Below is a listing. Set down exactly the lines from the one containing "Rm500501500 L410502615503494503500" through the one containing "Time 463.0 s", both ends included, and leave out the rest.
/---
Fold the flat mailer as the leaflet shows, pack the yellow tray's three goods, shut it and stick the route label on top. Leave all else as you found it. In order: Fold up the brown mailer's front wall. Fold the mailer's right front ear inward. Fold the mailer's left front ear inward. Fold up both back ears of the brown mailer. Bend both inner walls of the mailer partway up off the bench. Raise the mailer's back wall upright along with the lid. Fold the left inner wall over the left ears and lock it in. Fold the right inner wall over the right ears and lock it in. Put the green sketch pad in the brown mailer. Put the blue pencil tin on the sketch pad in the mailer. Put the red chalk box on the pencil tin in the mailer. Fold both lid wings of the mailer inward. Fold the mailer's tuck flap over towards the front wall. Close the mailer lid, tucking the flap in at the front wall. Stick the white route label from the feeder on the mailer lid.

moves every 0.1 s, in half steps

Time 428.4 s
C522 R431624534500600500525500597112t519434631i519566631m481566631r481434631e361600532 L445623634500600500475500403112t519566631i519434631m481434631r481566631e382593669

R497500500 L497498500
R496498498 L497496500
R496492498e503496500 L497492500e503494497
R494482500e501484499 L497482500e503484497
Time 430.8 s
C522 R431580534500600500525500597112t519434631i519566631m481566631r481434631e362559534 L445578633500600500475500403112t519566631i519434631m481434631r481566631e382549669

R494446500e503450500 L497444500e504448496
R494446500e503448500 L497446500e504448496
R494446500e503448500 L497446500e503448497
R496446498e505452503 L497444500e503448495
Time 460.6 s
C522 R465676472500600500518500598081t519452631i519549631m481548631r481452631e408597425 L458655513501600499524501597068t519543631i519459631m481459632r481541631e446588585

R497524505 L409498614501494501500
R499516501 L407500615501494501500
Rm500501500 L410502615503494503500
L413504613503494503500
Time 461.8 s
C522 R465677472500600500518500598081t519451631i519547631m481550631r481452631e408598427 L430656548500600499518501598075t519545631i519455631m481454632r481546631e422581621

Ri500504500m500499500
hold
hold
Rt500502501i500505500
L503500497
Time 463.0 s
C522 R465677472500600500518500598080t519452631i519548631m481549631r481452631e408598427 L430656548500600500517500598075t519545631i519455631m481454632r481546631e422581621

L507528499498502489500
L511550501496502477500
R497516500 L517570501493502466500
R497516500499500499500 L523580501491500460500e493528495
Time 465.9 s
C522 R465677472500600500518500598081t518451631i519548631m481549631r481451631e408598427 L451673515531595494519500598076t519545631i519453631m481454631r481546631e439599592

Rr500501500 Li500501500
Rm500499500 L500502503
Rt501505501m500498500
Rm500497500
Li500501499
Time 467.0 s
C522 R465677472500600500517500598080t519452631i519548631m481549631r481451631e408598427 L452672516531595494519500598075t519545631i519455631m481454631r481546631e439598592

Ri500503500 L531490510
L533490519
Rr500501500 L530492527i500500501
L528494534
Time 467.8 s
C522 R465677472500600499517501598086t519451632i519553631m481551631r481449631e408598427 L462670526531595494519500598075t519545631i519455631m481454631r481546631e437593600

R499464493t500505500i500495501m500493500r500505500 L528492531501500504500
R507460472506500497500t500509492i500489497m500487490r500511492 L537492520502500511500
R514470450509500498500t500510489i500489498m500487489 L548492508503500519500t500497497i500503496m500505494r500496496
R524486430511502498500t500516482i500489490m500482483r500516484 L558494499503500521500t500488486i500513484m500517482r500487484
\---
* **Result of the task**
Rm500501500 L410502615503494503500
L413504613503494503500
Time 461.8 s
C522 R465677472500600500518500598081t519451631i519547631m481550631r481452631e408598427 L430656548500600499518501598075t519545631i519455631m481454632r481546631e422581621

Ri500504500m500499500
hold
hold
Rt500502501i500505500
L503500497
Time 463.0 s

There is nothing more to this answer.